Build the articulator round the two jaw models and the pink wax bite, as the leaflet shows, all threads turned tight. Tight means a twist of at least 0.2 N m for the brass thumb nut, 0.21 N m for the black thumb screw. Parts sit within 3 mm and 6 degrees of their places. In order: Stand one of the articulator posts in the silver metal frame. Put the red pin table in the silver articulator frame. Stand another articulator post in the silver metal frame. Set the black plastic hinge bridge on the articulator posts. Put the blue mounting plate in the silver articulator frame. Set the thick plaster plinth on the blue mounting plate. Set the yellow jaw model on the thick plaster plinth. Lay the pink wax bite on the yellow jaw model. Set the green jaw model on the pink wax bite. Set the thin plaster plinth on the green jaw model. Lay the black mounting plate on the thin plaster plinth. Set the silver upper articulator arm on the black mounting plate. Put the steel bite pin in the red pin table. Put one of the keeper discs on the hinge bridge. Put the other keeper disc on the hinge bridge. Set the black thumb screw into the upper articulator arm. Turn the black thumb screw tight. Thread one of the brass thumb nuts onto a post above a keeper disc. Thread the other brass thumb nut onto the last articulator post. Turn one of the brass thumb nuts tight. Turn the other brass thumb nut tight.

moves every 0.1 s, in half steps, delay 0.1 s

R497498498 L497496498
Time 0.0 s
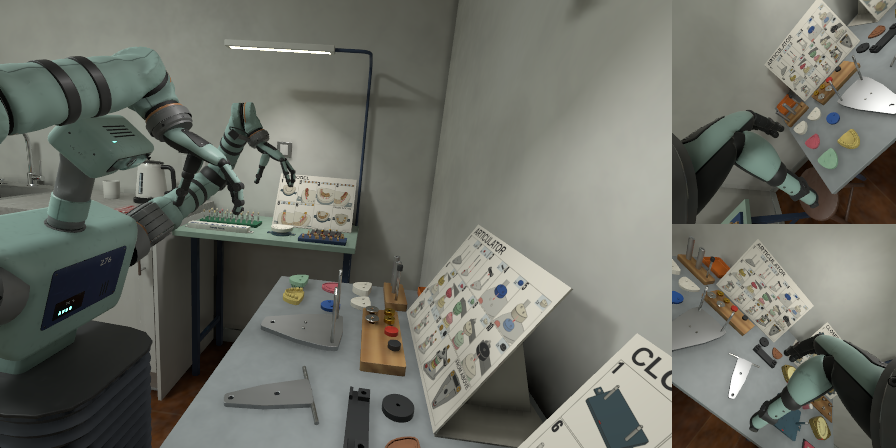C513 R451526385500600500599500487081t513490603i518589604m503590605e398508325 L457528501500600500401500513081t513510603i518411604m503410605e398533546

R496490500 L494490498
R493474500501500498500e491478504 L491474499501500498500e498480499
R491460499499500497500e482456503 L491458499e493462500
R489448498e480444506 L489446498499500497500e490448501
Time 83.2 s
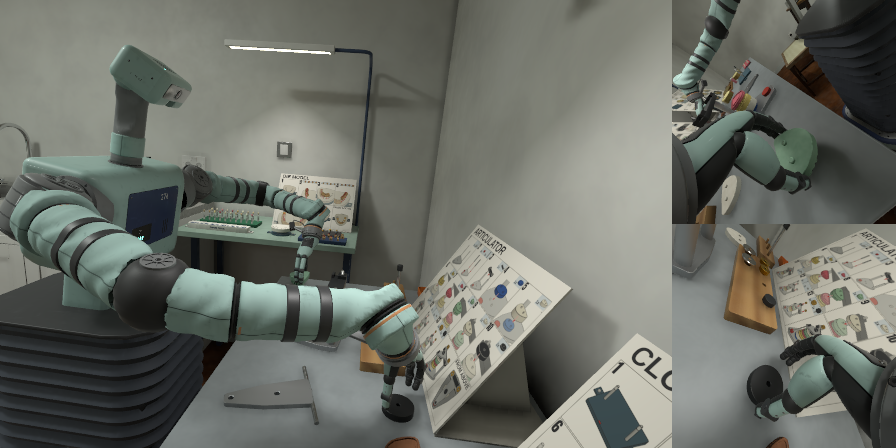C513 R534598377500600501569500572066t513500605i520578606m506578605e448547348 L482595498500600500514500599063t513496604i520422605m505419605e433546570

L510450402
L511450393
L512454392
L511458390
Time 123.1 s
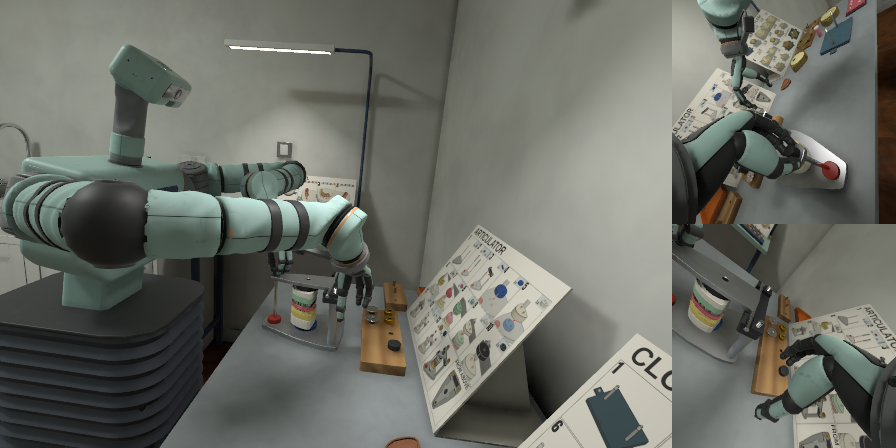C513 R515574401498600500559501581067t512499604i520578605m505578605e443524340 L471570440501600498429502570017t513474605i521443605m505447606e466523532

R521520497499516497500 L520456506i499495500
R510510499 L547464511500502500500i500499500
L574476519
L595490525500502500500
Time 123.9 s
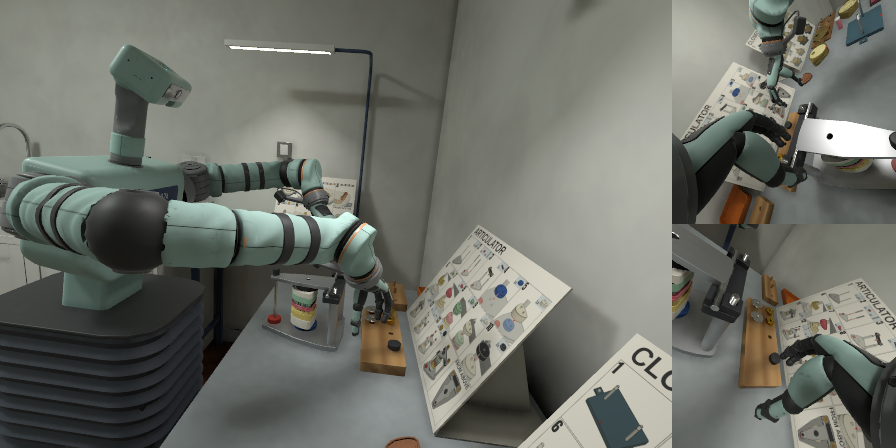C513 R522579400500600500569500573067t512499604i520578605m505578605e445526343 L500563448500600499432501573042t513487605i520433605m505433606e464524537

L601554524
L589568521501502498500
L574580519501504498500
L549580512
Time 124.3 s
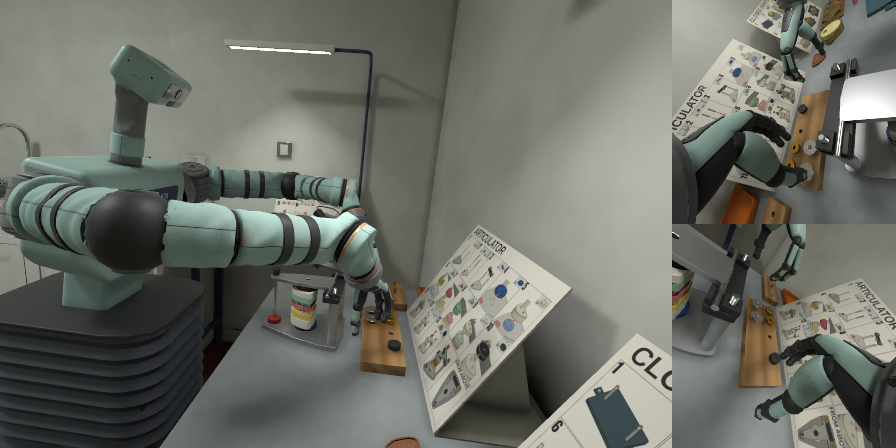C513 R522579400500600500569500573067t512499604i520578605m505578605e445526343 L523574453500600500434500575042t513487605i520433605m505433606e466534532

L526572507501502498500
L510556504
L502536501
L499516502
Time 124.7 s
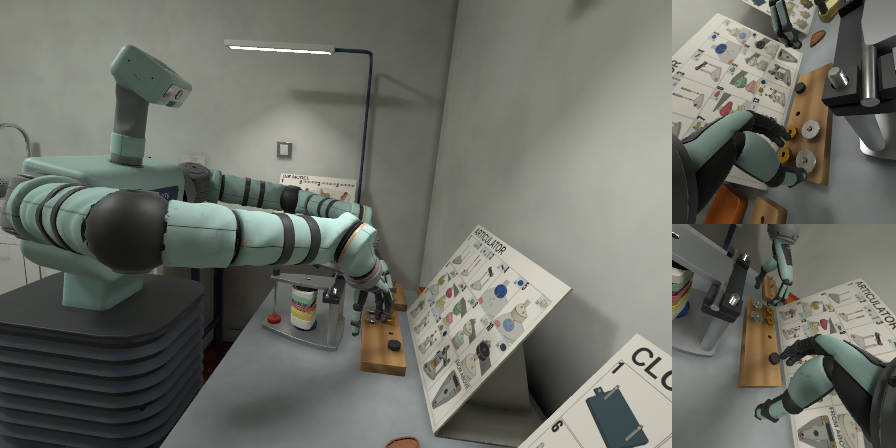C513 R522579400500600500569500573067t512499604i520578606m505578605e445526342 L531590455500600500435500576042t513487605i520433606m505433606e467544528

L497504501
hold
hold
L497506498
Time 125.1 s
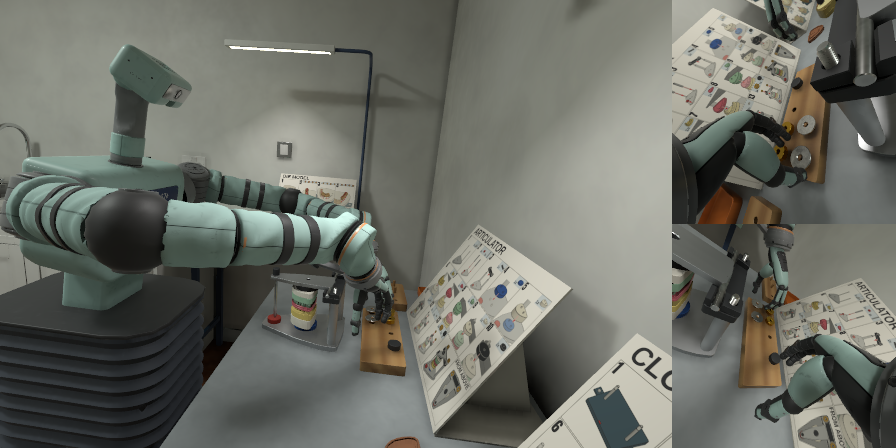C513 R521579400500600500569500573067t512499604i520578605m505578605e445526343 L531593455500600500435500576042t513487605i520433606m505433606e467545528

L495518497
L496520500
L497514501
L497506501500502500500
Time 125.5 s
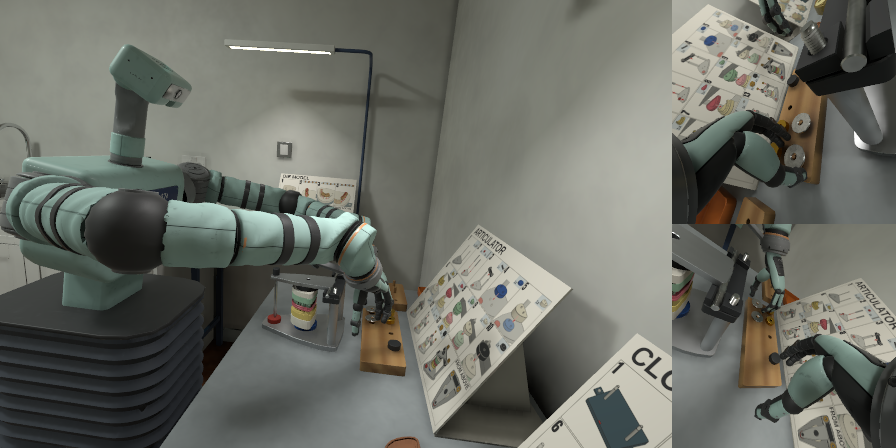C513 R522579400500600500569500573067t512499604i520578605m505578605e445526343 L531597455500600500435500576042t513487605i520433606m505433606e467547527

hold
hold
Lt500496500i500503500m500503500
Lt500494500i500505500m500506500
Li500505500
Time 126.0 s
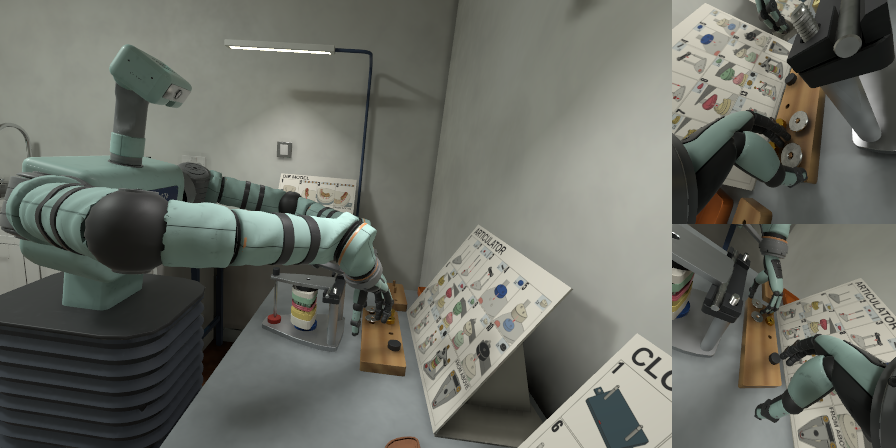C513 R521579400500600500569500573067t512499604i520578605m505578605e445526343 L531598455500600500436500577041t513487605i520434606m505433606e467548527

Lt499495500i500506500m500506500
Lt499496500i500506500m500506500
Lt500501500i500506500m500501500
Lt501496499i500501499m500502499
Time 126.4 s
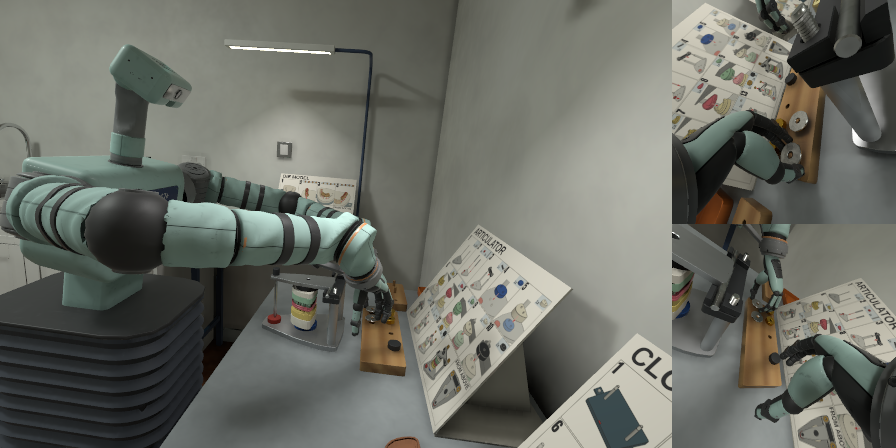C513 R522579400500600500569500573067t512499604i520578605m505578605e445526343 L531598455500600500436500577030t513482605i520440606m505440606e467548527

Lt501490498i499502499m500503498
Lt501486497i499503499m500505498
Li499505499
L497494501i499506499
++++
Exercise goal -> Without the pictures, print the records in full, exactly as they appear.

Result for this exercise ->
Build the articulator round the two jaw models and the pink wax bite, as the leaflet shows, all threads turned tight. Tight means a twist of at least 0.2 N m for the brass thumb nut, 0.21 N m for the black thumb screw. Parts sit within 3 mm and 6 degrees of their places. In order: Stand one of the articulator posts in the silver metal frame. Put the red pin table in the silver articulator frame. Stand another articulator post in the silver metal frame. Set the black plastic hinge bridge on the articulator posts. Put the blue mounting plate in the silver articulator frame. Set the thick plaster plinth on the blue mounting plate. Set the yellow jaw model on the thick plaster plinth. Lay the pink wax bite on the yellow jaw model. Set the green jaw model on the pink wax bite. Set the thin plaster plinth on the green jaw model. Lay the black mounting plate on the thin plaster plinth. Set the silver upper articulator arm on the black mounting plate. Put the steel bite pin in the red pin table. Put one of the keeper discs on the hinge bridge. Put the other keeper disc on the hinge bridge. Set the black thumb screw into the upper articulator arm. Turn the black thumb screw tight. Thread one of the brass thumb nuts onto a post above a keeper disc. Thread the other brass thumb nut onto the last articulator post. Turn one of the brass thumb nuts tight. Turn the other brass thumb nut tight.

moves every 0.1 s, in half steps, delay 0.1 s

R497498498 L497496498
Time 0.0 s
C513 R451526385500600500599500487081t513490603i518589604m503590605e398508325 L457528501500600500401500513081t513510603i518411604m503410605e398533546

R496490500 L494490498
R493474500501500498500e491478504 L491474499501500498500e498480499
R491460499499500497500e482456503 L491458499e493462500
R489448498e480444506 L489446498499500497500e490448501
Time 83.2 s
C513 R534598377500600501569500572066t513500605i520578606m506578605e448547348 L482595498500600500514500599063t513496604i520422605m505419605e433546570

L510450402
L511450393
L512454392
L511458390
Time 123.1 s
C513 R515574401498600500559501581067t512499604i520578605m505578605e443524340 L471570440501600498429502570017t513474605i521443605m505447606e466523532

R521520497499516497500 L520456506i499495500
R510510499 L547464511500502500500i500499500
L574476519
L595490525500502500500
Time 123.9 s
C513 R522579400500600500569500573067t512499604i520578605m505578605e445526343 L500563448500600499432501573042t513487605i520433605m505433606e464524537

L601554524
L589568521501502498500
L574580519501504498500
L549580512
Time 124.3 s
C513 R522579400500600500569500573067t512499604i520578605m505578605e445526343 L523574453500600500434500575042t513487605i520433605m505433606e466534532

L526572507501502498500
L510556504
L502536501
L499516502
Time 124.7 s
C513 R522579400500600500569500573067t512499604i520578606m505578605e445526342 L531590455500600500435500576042t513487605i520433606m505433606e467544528

L497504501
hold
hold
L497506498
Time 125.1 s
C513 R521579400500600500569500573067t512499604i520578605m505578605e445526343 L531593455500600500435500576042t513487605i520433606m505433606e467545528

L495518497
L496520500
L497514501
L497506501500502500500
Time 125.5 s
C513 R522579400500600500569500573067t512499604i520578605m505578605e445526343 L531597455500600500435500576042t513487605i520433606m505433606e467547527

hold
hold
Lt500496500i500503500m500503500
Lt500494500i500505500m500506500
Li500505500
Time 126.0 s
C513 R521579400500600500569500573067t512499604i520578605m505578605e445526343 L531598455500600500436500577041t513487605i520434606m505433606e467548527

Lt499495500i500506500m500506500
Lt499496500i500506500m500506500
Lt500501500i500506500m500501500
Lt501496499i500501499m500502499
Time 126.4 s
C513 R522579400500600500569500573067t512499604i520578605m505578605e445526343 L531598455500600500436500577030t513482605i520440606m505440606e467548527

Lt501490498i499502499m500503498
Lt501486497i499503499m500505498
Li499505499
L497494501i499506499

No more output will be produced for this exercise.